Mais que faisait le plus jeune, pendant que les deux autres travaillaient avec leurs rames pour tâcher de parer aux coups de mer ? On serait porté à croire qu’il n’était pas d’un grand secours dans le bateau, si ce n’est peut-être pour servir de lest. Qu’on ne s’y méprenne pas, ce pauvre petit contribua peut-être autant que les deux autres au salut commun ; sa mère avait eu soin de lui apprendre ses prières, il savait son Pater, son Ave Maria, son Angele Dei, son Credo et, probablement, d’autres prières encore ; il pouvait donc prier, et c’est la tâche qui lui fut imposée par ses deux compagnons. « Dis tes prières, au moins, toi, » et le petit de prier de son mieux, car il avait déjà assez d’intelligence pour concevoir que la position n’était pas rassurante.

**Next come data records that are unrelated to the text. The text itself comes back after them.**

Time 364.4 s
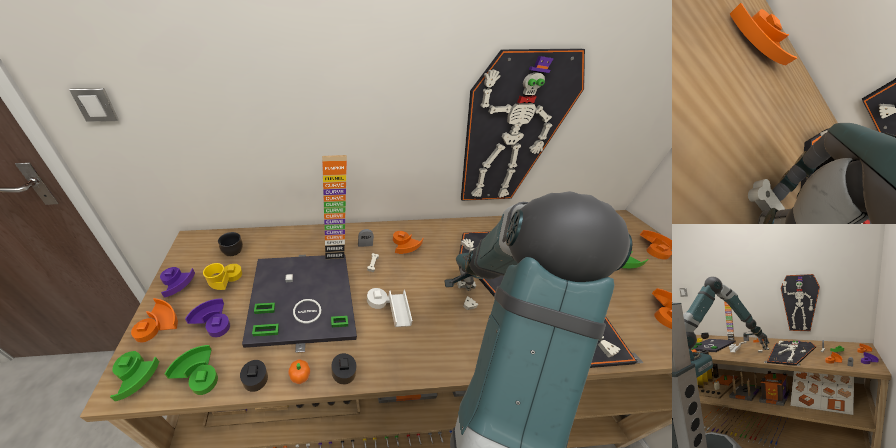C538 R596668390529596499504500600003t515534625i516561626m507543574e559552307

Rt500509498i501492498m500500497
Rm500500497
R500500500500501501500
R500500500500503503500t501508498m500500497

Au bout d’un certain temps, il s’arrête, ne prie plus. « Dis donc tes prières, » lui répétèrent les deux autres. — « Mais j’ai dit tout, » répondit le pauvre petit. — « Recommence et prie toujours ». Et l’enfant de recommencer et de continuer. Voilà comme ils passent la journée du lundi. Le soir, ils ne tiennent plus, tant ils sont fatigués et exténués par la faim ; il y avait déjà vingt-quatre heures qu’ils n’avaient mangé. Ils sont donc forcés de se reposer ; alors, par un certain instinct de conserver encore la vie, ils se placent, le plus âgé à un bout du bateau et les deux autres à l’autre bout, pour que la barque conserve l’équilibre autant que possible. Ils passent ainsi la nuit du lundi au mardi, dormant ou sommeillant comme ils pouvaient ; le temps s’était un peu calmé alors. Le mardi matin, quand le jour paraît, ils aperçoivent une terre, mais ce n’est pas leur île, parce qu'ils voient beaucoup de clochers. Ils se trouvaient apparemment devant Ploudalmézeau et Lampaul, car quelque heures après, le canot, à force de dériver, se trouve devant Saint-Pabu et reste là, à l’abri d’une roche, comme si on y avait jeté l’ancre, et c’est dans cet endroit qu’ils furent aperçus par des bateliers de Saint-Pabu qui furent les prendre ; et il était bien temps, car ils étaient tous les trois presqu'évanouis. (Le Roux, curé de Saint-Renan).

(Extrait des Archives du diocèse de Quimper et de Léon).